Sunday, February 10, 2008

Little me


Little me, originally uploaded by Reid Pierce.

I took both kids to the doctor Wednesday by myself - double booked Sawyer's 18 month and Arden's 1 month appointments. I thought I was being clever at the time. Advice to mothers: NEVER do this.

It was February and the waiting room was packed with fever-flushed children rubbing snot all over their parents' shoulders. I am terrified of getting sick at our 'Well Baby' appointments, and the new office doesn't have a separate room for healthy children. So I held Sawyer in a death grip and prayed that we'd get called in quickly.

Getting both children naked for the weigh-in was an interesting juggling act between me and the nurse, especially as Sawyer was trying to dive off the scale and into my arms (where I was desperately trying to cover a screaming naked Arden with a blanket).
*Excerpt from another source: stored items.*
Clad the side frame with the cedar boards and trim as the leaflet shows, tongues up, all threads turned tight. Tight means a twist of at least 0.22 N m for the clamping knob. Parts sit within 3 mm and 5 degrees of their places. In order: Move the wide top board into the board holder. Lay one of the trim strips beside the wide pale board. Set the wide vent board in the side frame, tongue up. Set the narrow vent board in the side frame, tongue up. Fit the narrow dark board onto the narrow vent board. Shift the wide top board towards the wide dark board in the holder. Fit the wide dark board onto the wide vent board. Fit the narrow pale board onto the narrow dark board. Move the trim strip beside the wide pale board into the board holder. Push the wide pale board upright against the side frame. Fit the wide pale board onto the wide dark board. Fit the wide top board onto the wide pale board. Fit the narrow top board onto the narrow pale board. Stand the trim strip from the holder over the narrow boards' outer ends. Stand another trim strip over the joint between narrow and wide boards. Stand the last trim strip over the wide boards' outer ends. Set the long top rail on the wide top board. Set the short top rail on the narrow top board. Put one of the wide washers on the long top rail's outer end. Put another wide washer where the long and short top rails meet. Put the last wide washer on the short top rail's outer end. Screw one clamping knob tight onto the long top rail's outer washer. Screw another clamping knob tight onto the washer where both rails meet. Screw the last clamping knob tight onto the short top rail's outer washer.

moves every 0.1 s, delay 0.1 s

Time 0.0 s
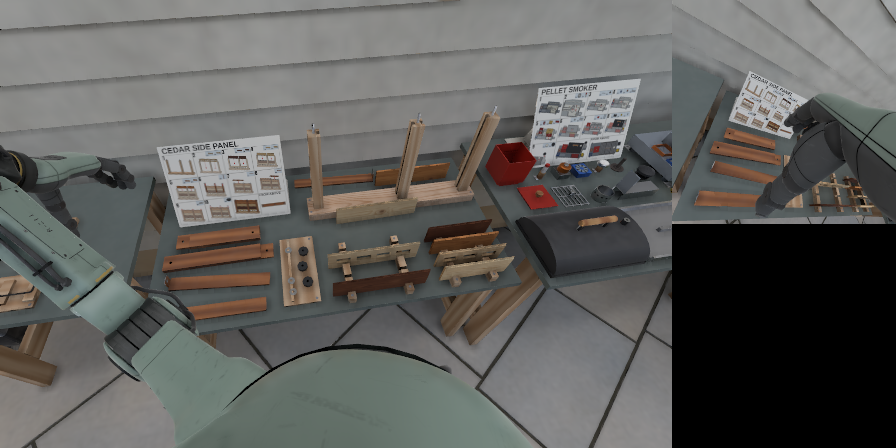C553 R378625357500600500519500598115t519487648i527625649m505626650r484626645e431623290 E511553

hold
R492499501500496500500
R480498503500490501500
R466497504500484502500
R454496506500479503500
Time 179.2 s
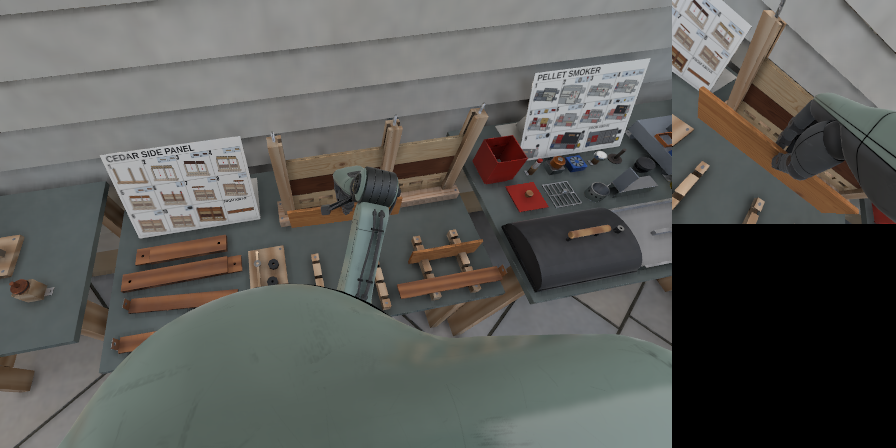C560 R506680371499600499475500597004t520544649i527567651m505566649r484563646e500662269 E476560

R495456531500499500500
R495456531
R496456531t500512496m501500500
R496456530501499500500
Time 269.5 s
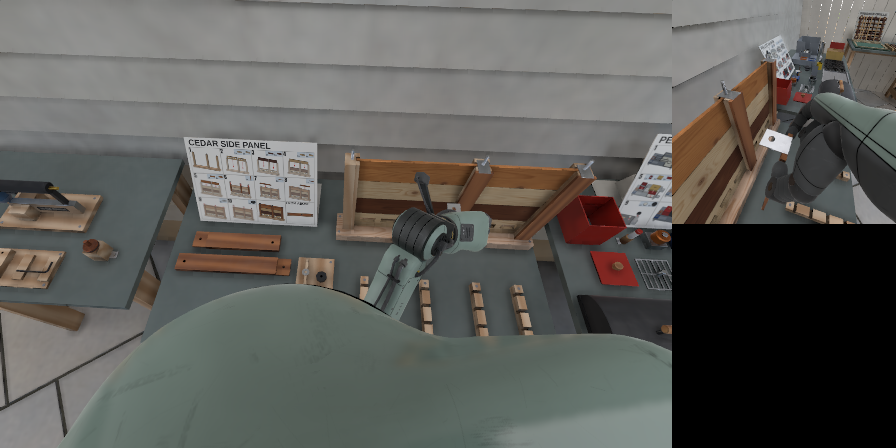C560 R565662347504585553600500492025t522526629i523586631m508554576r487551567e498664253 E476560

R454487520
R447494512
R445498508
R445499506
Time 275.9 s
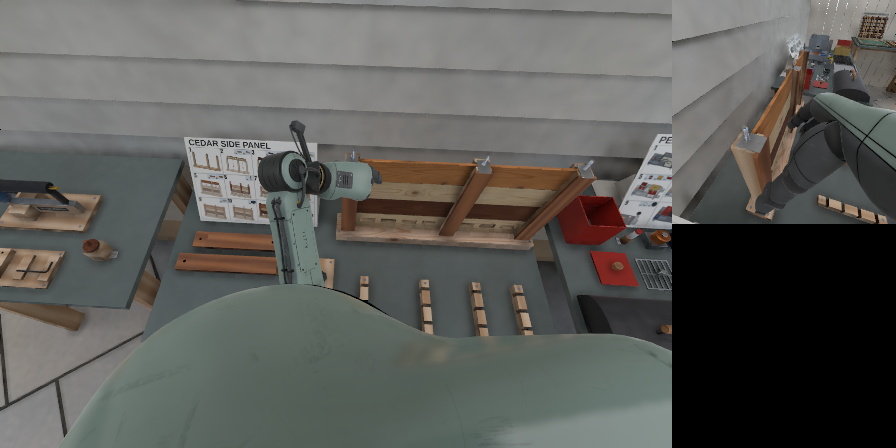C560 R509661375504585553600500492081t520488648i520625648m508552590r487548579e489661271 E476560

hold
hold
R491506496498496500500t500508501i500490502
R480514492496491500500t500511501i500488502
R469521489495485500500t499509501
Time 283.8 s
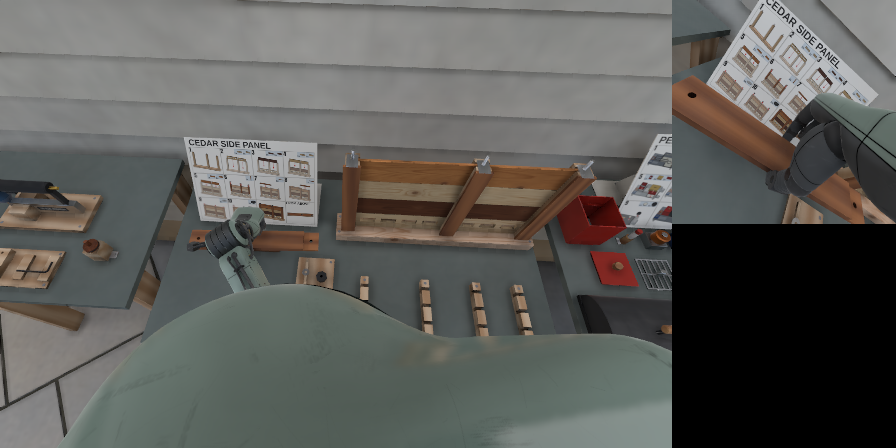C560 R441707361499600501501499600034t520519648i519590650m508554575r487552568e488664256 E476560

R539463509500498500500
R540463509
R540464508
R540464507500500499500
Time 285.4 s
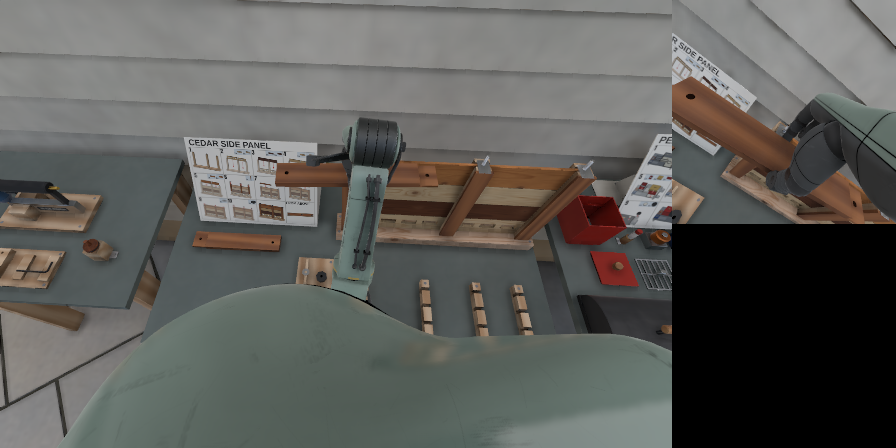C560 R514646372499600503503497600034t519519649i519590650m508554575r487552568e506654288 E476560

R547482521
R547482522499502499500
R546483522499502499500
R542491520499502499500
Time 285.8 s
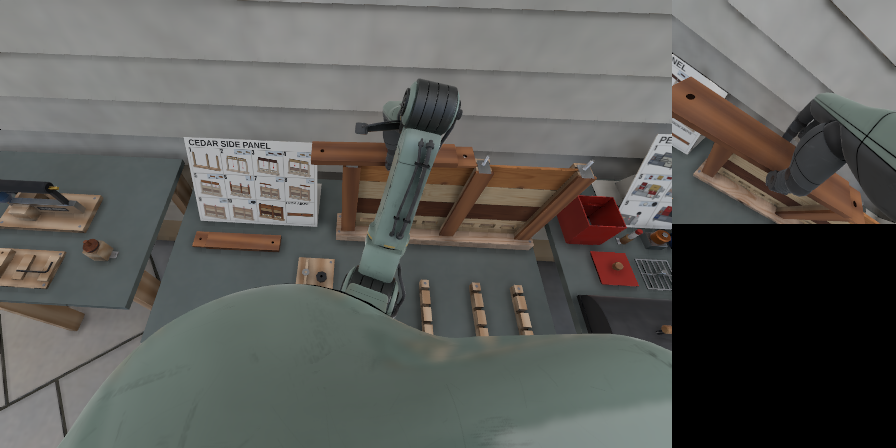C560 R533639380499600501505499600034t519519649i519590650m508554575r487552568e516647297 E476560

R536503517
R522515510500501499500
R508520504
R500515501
And then we were sent to the examination room to wait for the doctor.

ONE HOUR LATER - she arrived.

I thought I kept things pretty under control for the first 45 minutes - Sawyer running around in nothing but socks and a diaper, playing with germ laden books and puzzles; Arden nursing quietly. But then Sawyer discovered the step stool on the examining table and decided he wanted to use it as his own personal snack table (Sawyer-sized tables and chairs are his new favorite thing - see photo above) and he just couldn't come to terms with my insistence that I hold the snack bowl (visions of cream cheese and jelly sandwich pieces spackling the walls). The screams of protest could be heard at the neighboring ophthalmologist's office.

The best part of the whole appointment - the part that will shine brightly in my memory the day Sawyer gets married - was when he figured out how to make fart sounds by zurburting the leather chair next to me while the doctor examined Arden. Our pediatrician has the driest personality I've ever encountered, and I could see her trying to proceed with the question/answer session, her eyes shifting over to the small slobber puddle Sawyer was creating on the seat. But the corner of her mouth began to twitch the more grotesque the fart sounds became. Sawyer was so completely compelled by this new discovery he didn't even look up to see our reaction. I could hardly think straight - half stifling laughs, half worried about the germs.
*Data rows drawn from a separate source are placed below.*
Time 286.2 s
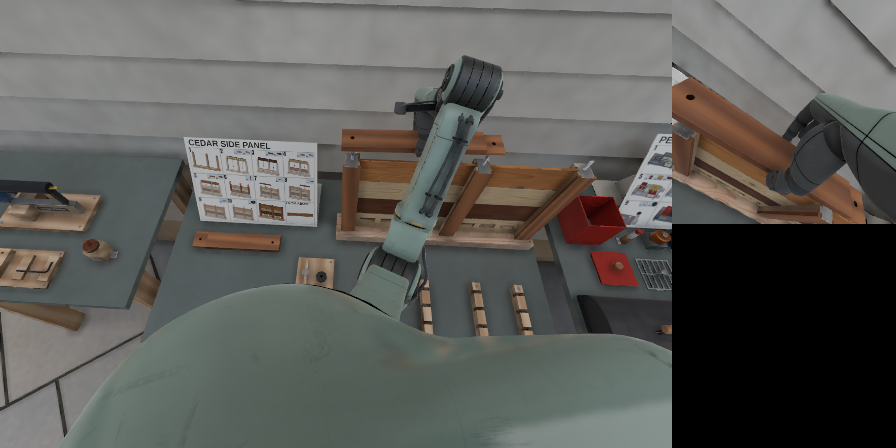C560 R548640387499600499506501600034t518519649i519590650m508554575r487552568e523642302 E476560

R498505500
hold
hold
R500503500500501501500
Both kids had to have shots. Arden is a breath holder - it took a full minute of screaming-red-anguish before she inhaled again. Sawyer tried to be brave with a trembling bottom lip and crocodile tears. How do you comfort them both? You don't. I left the office with two crying kids. Headed strait to McDonald's. Bought Sawyer a vanilla milkshake that - shock - he was covered in head to toe by the time we got home. Made Scott clean him up.

2 comments:

Anonymous said...

Oh my! I take them both as long as there are no shots for the older one. . . . then I bring the husband along for the torture-sharing. You are very brave.

kitty said...

oh dear lord. you're a crazy person!
i bought t2 that same little table a few weeks ago, but the task of putting it together is too daunting. will you send scott to la to do it for me?